South-Central Section - 45th Annual Meeting (27–29 March 2011)

Paper No. 1
Presentation Time: 8:00 AM

NEW UNDERSTANDINGS OF THE MESOZOIC EVOLUTION OF THE GULF OF MEXICO


STERN, Robert, Department of Geosciences, University of Texas at Dallas, 800 W Campbell Ave, Richardson, TX 75083-0688, ANTHONY, Elizabeth Y., Dept. of Geological Sciences, University of Texas at El Paso, El Paso, TX 79968, DICKINSON, William R., Department of Geosciences, University of Arizona, Tucson, AZ 85721 and MICKUS, Kevin L., Dept. of Geosciences, Missouri State University, Springfield, MO 65897, rjstern@utdallas.edu

Recent studies reveal the following 4 important geotectonic constraints about of the Gulf of Mexico (GoM). 1) Opening was preceded by Late Triassic uplift and erosion. U-Pb ages for 2655 detrital zircons from Upper Triassic (Carnian–Norian) sandstones of the SW USA Chinle-Dockum fluvial system reflect sediment shed from the Ouachita orogen and Mesoproterozoic basement, probably from central Texas (Dickinson et al. 2010). Chinle-Dockum paleodrainages flowed west for 2000 km from Texas to Nevada.
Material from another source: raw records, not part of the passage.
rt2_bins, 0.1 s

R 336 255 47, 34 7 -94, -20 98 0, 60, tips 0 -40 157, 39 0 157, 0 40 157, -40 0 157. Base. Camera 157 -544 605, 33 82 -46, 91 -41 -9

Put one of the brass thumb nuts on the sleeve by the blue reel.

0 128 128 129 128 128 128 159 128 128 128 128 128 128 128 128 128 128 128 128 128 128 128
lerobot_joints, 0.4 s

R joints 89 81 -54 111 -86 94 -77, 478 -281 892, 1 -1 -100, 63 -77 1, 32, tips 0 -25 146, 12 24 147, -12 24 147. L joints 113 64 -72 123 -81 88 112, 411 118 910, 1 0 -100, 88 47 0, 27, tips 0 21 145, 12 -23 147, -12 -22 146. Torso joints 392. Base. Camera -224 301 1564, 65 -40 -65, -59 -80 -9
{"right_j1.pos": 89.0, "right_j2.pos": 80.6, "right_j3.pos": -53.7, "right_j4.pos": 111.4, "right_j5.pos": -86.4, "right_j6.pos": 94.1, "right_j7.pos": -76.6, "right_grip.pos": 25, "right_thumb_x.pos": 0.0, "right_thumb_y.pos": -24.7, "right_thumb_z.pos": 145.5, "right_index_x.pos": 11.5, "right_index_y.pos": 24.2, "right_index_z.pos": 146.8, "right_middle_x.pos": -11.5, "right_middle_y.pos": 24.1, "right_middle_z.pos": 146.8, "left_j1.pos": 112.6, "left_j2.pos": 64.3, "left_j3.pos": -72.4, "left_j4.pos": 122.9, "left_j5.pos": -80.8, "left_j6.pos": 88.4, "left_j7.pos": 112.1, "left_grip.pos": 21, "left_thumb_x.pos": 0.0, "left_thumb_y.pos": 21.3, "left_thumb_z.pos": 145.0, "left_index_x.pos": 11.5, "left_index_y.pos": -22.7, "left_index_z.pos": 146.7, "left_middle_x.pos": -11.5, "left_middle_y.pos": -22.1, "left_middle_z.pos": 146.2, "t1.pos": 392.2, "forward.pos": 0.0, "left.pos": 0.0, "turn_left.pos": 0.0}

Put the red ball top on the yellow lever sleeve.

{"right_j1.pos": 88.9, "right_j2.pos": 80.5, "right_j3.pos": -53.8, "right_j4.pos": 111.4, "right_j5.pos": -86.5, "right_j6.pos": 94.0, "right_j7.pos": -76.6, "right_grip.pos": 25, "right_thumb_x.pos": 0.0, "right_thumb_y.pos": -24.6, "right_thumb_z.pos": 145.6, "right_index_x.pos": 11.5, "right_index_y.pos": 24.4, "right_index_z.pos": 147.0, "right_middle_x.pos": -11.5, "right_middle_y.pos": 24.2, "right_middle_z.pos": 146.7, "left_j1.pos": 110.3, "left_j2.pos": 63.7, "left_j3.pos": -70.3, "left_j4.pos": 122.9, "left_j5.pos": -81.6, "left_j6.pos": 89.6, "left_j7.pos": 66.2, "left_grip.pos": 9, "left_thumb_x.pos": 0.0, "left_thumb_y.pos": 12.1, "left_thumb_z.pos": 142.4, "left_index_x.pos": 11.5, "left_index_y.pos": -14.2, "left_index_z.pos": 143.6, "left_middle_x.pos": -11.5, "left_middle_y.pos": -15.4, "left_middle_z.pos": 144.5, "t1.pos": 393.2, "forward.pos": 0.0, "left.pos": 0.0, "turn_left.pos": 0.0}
Texas prerift uplift had an areal extent of 175 × 103 km2 (300 × 600 km), implying average erosion of 4 km to yield the estimated sediment volume of 700 × 103 km3. 2) The Late Triassic uplift was adjacent to what we interpret as a volcanic rifted margin (Mickus et al., 2009) potential field data along the Texas portion of the GoM indicate a large-amplitude coast-parallel magnetic high and a smaller Bouguer gravity high, consistent with a deeply buried volcanic rifted passive margin in the outer transitional crust. Buried beneath 12–15 km of sediment, the source is 220 km wide, similar to the Vøring Plateau in Norway and the U.S. East Coast. 3) Three salt diapirs from S. Louisiana exhume alkalic igneous rocks; these domes overlie an isolated magnetic high, which may mark a buried volcanic province. Magmatic Ti-rich biotite and kaersutite yield 40Ar/39Ar ages of 158.6 ± 0.2 and 160.1 ± 0.7 Ma (Stern et al. 2011). These ages correlate with stratigraphic evidence for GoM opening. The samples are strongly enriched in incompatible trace elements, indicating the igneous rocks are low-degree melts of metasomatized upper mantle. This information supports the idea that crust beneath S Louisiana formed as a magma-starved rifted margin on the N GoM flank ~160 Ma. 4) GoM opened behind the 232–150 Ma Nazas arc over an east-dipping subduction zone beginning ca. 165 Ma, and thus formed as a backarc basin (Stern and Dickinson, 2010). The GoM=BAB explanation illuminates the relationship between the GoM and Border rift system, which can be traced from the GoM >2000 km along the U.S.–Mexico border into E California. This geometry explains the segmentation of the northern GoM into a magmatically robust segment beneath the Texas coast and a stretched margin beneath Louisiana and is consistent with BAB behavior: igneous activity is most prolific nearest the arc and diminishes with distance from the trench.